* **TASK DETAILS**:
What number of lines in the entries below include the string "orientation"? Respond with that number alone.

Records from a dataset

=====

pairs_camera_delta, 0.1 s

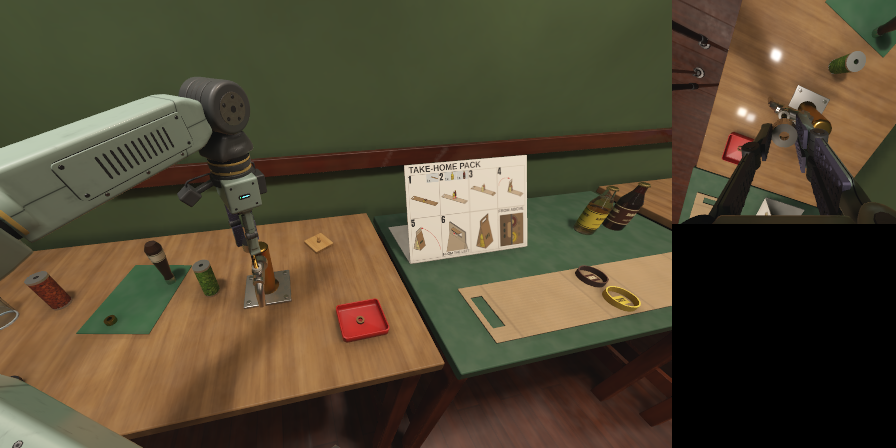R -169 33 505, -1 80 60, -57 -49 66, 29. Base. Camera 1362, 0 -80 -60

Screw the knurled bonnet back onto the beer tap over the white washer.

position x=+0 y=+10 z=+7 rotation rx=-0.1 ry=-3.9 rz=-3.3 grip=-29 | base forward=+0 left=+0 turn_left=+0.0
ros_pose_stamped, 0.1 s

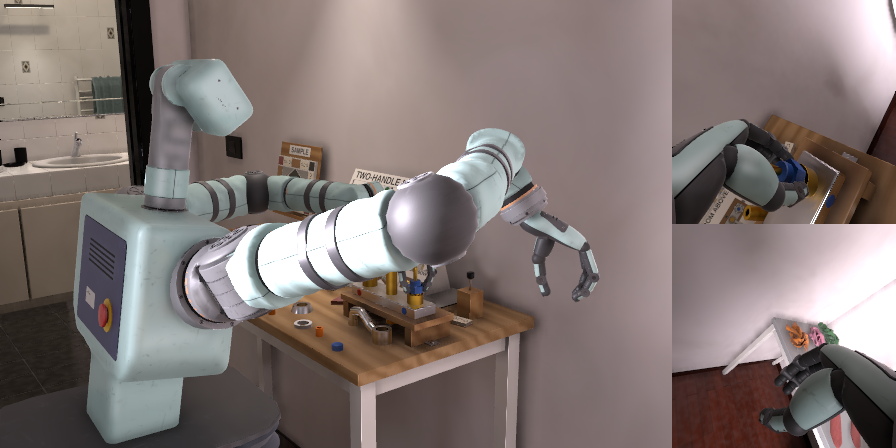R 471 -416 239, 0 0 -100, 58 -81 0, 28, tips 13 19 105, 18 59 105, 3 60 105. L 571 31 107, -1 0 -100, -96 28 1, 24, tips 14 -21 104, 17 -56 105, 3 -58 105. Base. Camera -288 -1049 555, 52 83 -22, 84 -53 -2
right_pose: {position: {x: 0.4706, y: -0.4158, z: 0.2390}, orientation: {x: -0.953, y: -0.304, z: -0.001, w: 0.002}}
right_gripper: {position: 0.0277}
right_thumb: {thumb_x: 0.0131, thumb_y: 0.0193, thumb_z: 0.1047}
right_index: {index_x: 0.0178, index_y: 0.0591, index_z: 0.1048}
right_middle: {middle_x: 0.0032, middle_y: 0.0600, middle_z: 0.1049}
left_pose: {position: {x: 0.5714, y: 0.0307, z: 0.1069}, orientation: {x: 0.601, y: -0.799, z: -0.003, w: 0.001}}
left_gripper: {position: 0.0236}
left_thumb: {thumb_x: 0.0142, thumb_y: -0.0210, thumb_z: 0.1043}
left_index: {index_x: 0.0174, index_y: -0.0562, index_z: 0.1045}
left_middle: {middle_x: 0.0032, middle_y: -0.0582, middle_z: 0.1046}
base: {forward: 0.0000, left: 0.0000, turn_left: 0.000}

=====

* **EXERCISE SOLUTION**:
2